No tengo ninguna duda de que Dios, si existe, es un gran humorista. Con un sentido del humor muy negro y muy peculiar y particularmente justiciero. Solo a él se le puede ocurrir una historia tan disparatada y esperpéntica, capaz de poner en solfa a papas y cardenales, como la que cuenta Jesús Rodríguez en La confesión.
Los Legionarios de Cristo fueron fundados en los años cuarenta del pasado siglo por un joven sacerdote mexicano, Marcial Maciel Degollado, que se había formado en el duro ambiente de la guerra de los cristeros, la particular guerra carlista que vivió aquel país tras el triunfo de la revolución y el laicismo anticlerical de los gobiernos subsiguientes. El catolicismo volvió entonces casi a las catacumbas y muchos creyentes, sobre todo en las zonas rurales, decidieron tomar las armas para defender su fe.

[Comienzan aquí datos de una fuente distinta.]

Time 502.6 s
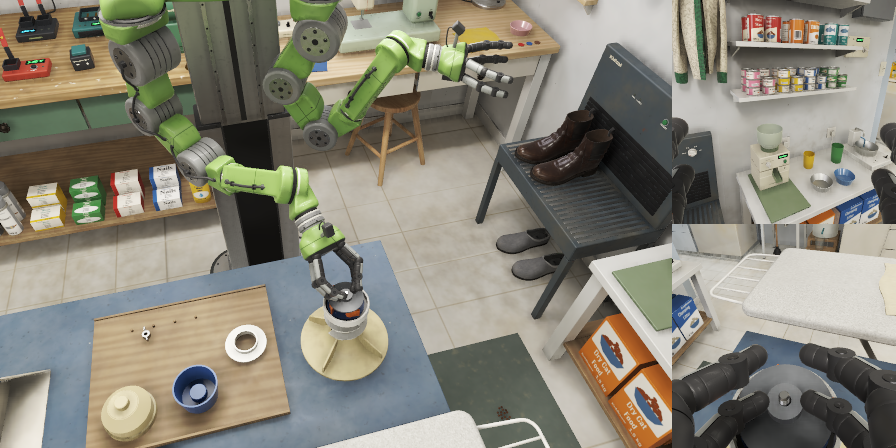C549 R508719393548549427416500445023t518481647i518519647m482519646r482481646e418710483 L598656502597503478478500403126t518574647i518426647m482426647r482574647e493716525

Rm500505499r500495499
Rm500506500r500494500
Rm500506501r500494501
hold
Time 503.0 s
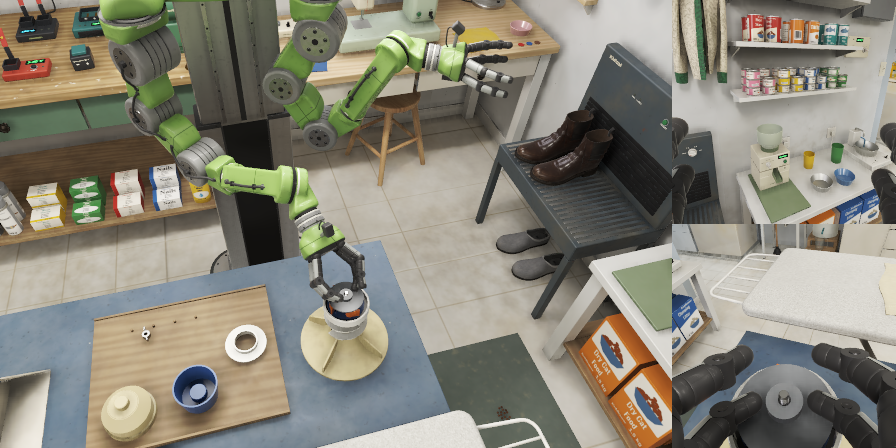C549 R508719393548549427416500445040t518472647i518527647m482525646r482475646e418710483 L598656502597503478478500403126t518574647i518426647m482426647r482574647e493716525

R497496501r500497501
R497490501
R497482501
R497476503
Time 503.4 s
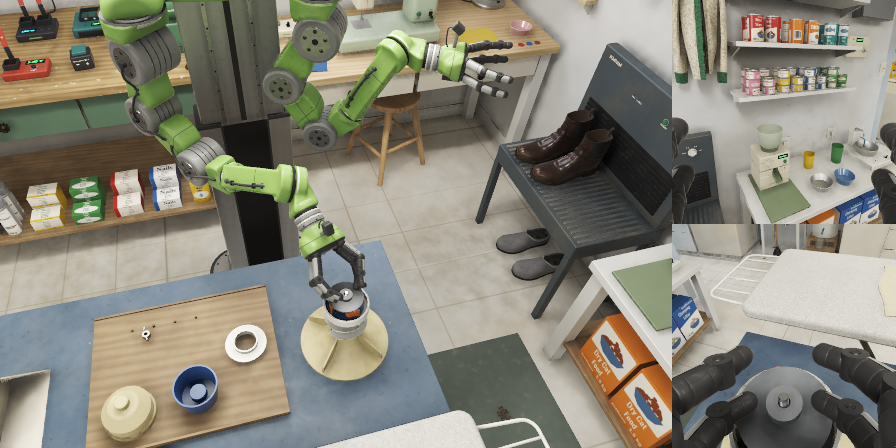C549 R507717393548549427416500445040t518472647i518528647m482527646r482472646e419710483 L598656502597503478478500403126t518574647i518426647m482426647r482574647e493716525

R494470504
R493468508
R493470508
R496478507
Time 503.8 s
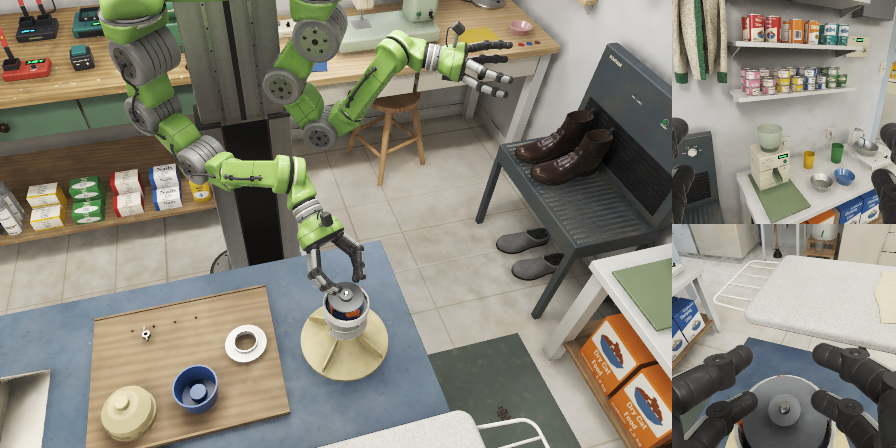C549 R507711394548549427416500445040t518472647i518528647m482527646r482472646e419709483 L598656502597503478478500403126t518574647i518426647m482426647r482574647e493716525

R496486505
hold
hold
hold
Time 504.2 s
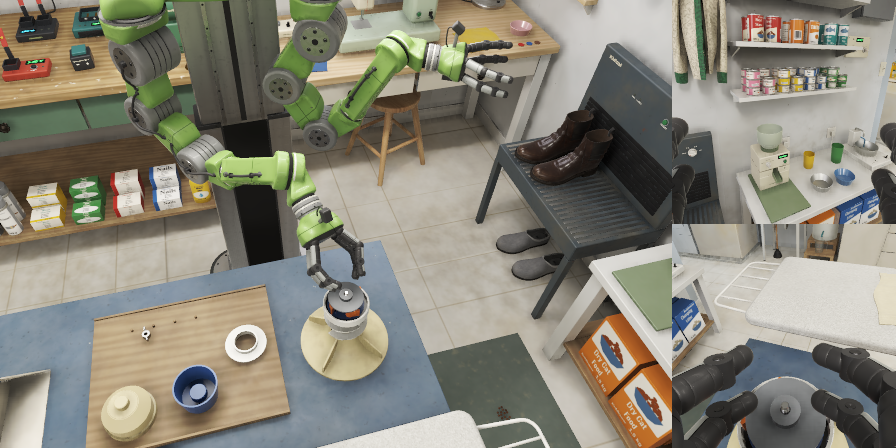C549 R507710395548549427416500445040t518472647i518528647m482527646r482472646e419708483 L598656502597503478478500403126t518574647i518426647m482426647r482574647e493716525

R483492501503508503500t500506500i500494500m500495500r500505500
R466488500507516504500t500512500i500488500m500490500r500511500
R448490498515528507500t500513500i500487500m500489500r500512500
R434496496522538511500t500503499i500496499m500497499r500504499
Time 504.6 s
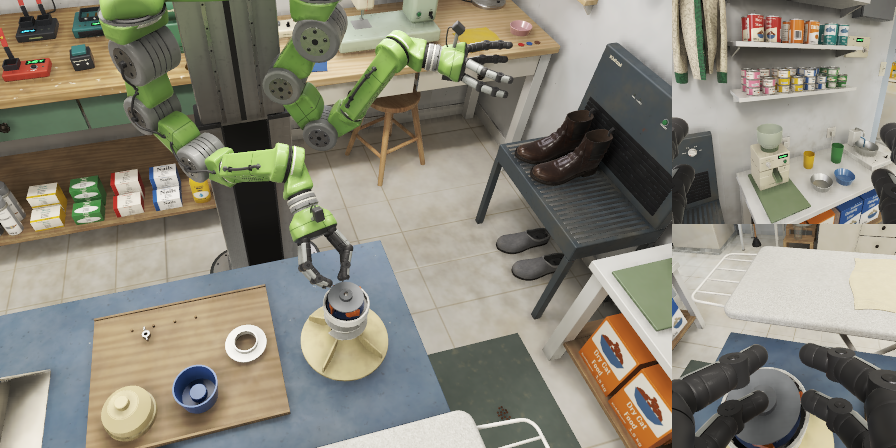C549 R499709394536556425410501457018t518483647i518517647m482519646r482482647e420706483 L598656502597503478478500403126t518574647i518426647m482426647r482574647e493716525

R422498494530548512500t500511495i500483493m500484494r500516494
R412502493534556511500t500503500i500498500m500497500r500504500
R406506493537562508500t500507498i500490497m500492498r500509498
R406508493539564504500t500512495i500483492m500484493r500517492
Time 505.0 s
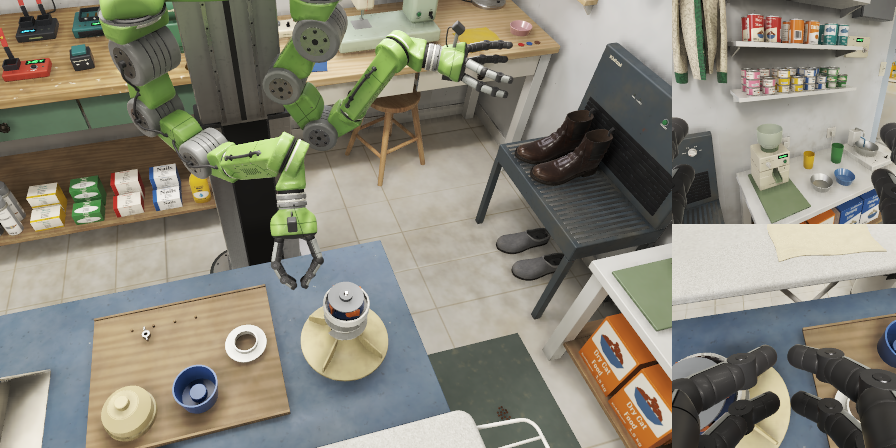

En 1946, Marcial Maciel llegó a España en compañía de un puñado de niños y adolescentes que le habían confiado sus padres para que los convirtiera en sacerdotes. En la España de Franco, con su espíritu de cruzada, encontró el ambiente adecuado para desarrollar su organización. Pronto tuvo muy claro que para poder influir en la sociedad había que apuntar a lo más alto, seducir a los líderes. Y él comenzó seduciendo a señoras beatas de la alta sociedad. Era alto, rubio, guapo, tenía ideas muy claras sobre cómo conseguir la salvación. Primero seducía (espiritualmente hablando) a las madres, luego a los hijos: su propósito era conseguir dinero, cuanto más mejor, y vocaciones, también cuantas más mejor. Su mayor éxito en España lo constituyó la familia Oriol, una de las más destacadas en la oligarquía franquista: cinco hijos de Íñigo Oriol y Urquijo (hermano del ministro de Franco que sería secuestrado por los GRAPO cuando era presidente del Consejo de Estado) se hicieron legionarios. Y los donativos de la familia –en fincas y en metálico— se cuentan por millones de euros.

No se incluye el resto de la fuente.